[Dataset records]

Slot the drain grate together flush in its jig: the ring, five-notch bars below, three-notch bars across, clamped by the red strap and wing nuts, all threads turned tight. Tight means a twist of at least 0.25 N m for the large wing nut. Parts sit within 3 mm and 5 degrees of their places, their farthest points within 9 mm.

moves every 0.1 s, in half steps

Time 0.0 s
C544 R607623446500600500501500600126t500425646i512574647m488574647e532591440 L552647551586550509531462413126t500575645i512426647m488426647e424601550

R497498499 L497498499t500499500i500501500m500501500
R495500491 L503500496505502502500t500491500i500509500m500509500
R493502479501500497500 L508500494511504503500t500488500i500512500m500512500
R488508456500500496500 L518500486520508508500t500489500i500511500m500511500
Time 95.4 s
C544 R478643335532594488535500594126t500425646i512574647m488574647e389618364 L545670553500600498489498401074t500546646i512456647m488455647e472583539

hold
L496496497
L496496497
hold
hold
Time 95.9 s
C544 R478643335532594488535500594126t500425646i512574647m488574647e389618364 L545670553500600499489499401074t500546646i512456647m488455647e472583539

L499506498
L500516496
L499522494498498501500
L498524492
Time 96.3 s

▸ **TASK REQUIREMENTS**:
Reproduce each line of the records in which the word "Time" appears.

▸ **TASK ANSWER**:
Time 0.0 s
Time 95.4 s
Time 95.9 s
Time 96.3 s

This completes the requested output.